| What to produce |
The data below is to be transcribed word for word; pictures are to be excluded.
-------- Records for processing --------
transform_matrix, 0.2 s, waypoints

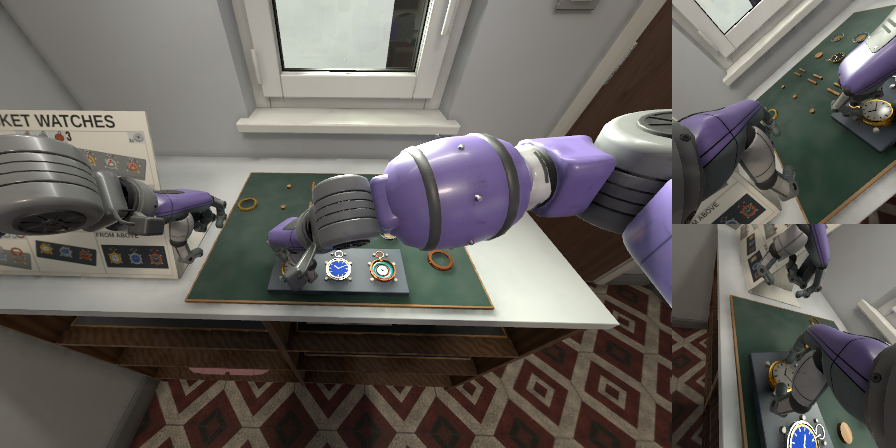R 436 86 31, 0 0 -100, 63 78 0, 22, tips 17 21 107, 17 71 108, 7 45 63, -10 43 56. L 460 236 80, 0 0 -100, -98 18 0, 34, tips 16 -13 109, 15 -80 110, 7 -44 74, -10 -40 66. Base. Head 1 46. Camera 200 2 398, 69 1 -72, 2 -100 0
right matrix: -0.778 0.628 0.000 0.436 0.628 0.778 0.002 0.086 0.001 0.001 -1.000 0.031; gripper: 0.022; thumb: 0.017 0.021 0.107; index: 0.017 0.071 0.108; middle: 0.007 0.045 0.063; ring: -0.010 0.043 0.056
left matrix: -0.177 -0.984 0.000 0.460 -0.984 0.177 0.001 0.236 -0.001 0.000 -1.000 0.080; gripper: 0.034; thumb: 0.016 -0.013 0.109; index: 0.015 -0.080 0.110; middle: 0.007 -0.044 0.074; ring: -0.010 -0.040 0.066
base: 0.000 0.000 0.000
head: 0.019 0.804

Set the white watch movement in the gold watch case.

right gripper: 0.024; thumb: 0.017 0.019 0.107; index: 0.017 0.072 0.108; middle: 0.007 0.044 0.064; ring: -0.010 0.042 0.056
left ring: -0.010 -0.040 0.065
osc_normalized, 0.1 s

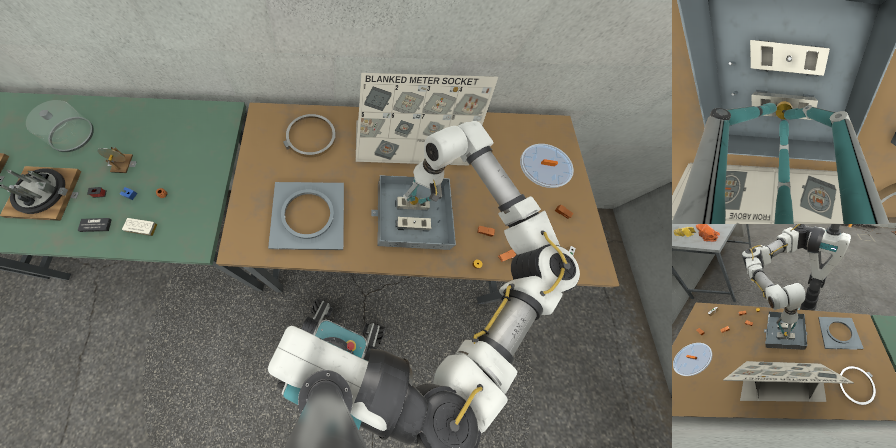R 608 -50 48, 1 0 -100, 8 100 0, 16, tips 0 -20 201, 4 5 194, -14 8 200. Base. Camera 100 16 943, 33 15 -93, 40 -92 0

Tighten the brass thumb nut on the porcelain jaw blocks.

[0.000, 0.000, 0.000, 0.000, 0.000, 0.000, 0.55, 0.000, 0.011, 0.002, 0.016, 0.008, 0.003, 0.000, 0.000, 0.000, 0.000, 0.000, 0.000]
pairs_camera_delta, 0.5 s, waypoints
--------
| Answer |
transform_matrix, 0.2 s, waypoints

R 436 86 31, 0 0 -100, 63 78 0, 22, tips 17 21 107, 17 71 108, 7 45 63, -10 43 56. L 460 236 80, 0 0 -100, -98 18 0, 34, tips 16 -13 109, 15 -80 110, 7 -44 74, -10 -40 66. Base. Head 1 46. Camera 200 2 398, 69 1 -72, 2 -100 0
right matrix: -0.778 0.628 0.000 0.436 0.628 0.778 0.002 0.086 0.001 0.001 -1.000 0.031; gripper: 0.022; thumb: 0.017 0.021 0.107; index: 0.017 0.071 0.108; middle: 0.007 0.045 0.063; ring: -0.010 0.043 0.056
left matrix: -0.177 -0.984 0.000 0.460 -0.984 0.177 0.001 0.236 -0.001 0.000 -1.000 0.080; gripper: 0.034; thumb: 0.016 -0.013 0.109; index: 0.015 -0.080 0.110; middle: 0.007 -0.044 0.074; ring: -0.010 -0.040 0.066
base: 0.000 0.000 0.000
head: 0.019 0.804

Set the white watch movement in the gold watch case.

right gripper: 0.024; thumb: 0.017 0.019 0.107; index: 0.017 0.072 0.108; middle: 0.007 0.044 0.064; ring: -0.010 0.042 0.056
left ring: -0.010 -0.040 0.065
osc_normalized, 0.1 s

R 608 -50 48, 1 0 -100, 8 100 0, 16, tips 0 -20 201, 4 5 194, -14 8 200. Base. Camera 100 16 943, 33 15 -93, 40 -92 0

Tighten the brass thumb nut on the porcelain jaw blocks.

[0.000, 0.000, 0.000, 0.000, 0.000, 0.000, 0.55, 0.000, 0.011, 0.002, 0.016, 0.008, 0.003, 0.000, 0.000, 0.000, 0.000, 0.000, 0.000]
pairs_camera_delta, 0.5 s, waypoints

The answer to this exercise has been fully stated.